Note that a part of the fluid flows between the disks 14A and 14B through the gap l1 and the opening 4;
An annular sealing space 19 is formed between the outer circumferential portions of the valves 4B and is covered with a hanging 18, so that there is no leakage from the opening 4 to the outside of the valve.

Therefore, since the valve can be reliably opened and closed by remote control while being detected by the magnetic sensors 2OA and 20B, the magnetically operated valve can be connected to a liquid helium tank for emergency release of liquid helium from the liquid helium tank inside the cryostor or cryostat, for example. It is possible to install it in an emergency release pipe and place it in a vacuum chamber and use it without any trouble.

l1 [Effects of the Invention] As described above, the present invention utilizes the attractive force acting on the permanent magnet from one disk side and the repulsive force acting from the other disk side by simply changing the magnetism generated on the disk side of the solenoid coil. Since the plunger can be easily moved by moving the plunger, the valve can be reliably opened and closed by remote control.

In addition, there is no spring force that separates the permanent magnet from the adsorption disk, and there is no unbalance of force in the direction of movement of the plunger, so after the valve is opened or closed, the opening/closing position of the valve is determined by the disk adsorption by the permanent magnet. It can be held securely and will not malfunction due to strong acceleration or impact.
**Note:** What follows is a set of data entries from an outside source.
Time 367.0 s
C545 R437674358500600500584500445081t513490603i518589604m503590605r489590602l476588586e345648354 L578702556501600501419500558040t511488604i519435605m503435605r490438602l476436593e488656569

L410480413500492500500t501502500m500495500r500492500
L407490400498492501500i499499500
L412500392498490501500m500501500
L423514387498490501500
Moreover, since instantaneous energization of the solenoid coil is sufficient, heat generation of the solenoid coil can be prevented, and heat loss of liquid helium in, for example, a taliostat can be reduced. Furthermore, if a superconducting magnetic wire material is applied to a solenoid coil, including the use of high-temperature superconductivity, a magnetically operated valve that does not generate heat can be realized in principle.

[Brief explanation of drawings]

Fig. 1 is a longitudinal sectional front view showing one embodiment of the present invention, Fig. 2 is a schematic diagram showing an excitation circuit of a solenoid coil, Fig. 3 is an explanatory diagram of the operation, and Figs. 4, 5, and 6 are FIG. 2 is a longitudinal sectional front view showing a conventional example. ■...Casing, 2, 3...Fluid port, 4...Opening, 5...Valve seat, 7...
...Plunger, 8...Sliding sliding bearing,
9... Valve body portion, 10, 12... Fluid passage, 11... Gap, 13... Permanent magnet, 14A, 14B...・Disk, 15A, 1
5B... Solenoid coil, 16...
Selector switch, 17...Power supply, 18...
・Housing, 19... Seal space, 2OA,
20B...Magnetic sensor. Figure Figure

Claims (1)

[Claims] (1) A plunger is fitted inside a non-magnetic casing, a permanent magnet is fixed to the outside of the plunger, and the plunger is opposed to the outside of the casing at an interval in the moving direction of the plunger with the permanent magnet sandwiched therebetween. A pair of iron-based disks are provided on opposing sides, and a pair of solenoid coils that can switch and generate the same polarity are provided on the opposing sides, and when the solenoid coils are energized, an attractive force acts on the permanent magnet from one disk side and the other. The plunger is configured to be movable to one or the other disk side using a repulsive force acting from the disk side, and a fluid passage communicating with one fluid port is formed inside the plunger, and the plunger is A magnetically operated valve characterized in that a communication path between the other fluid port and the fluid passage can be shut off at one stroke end of the plunger.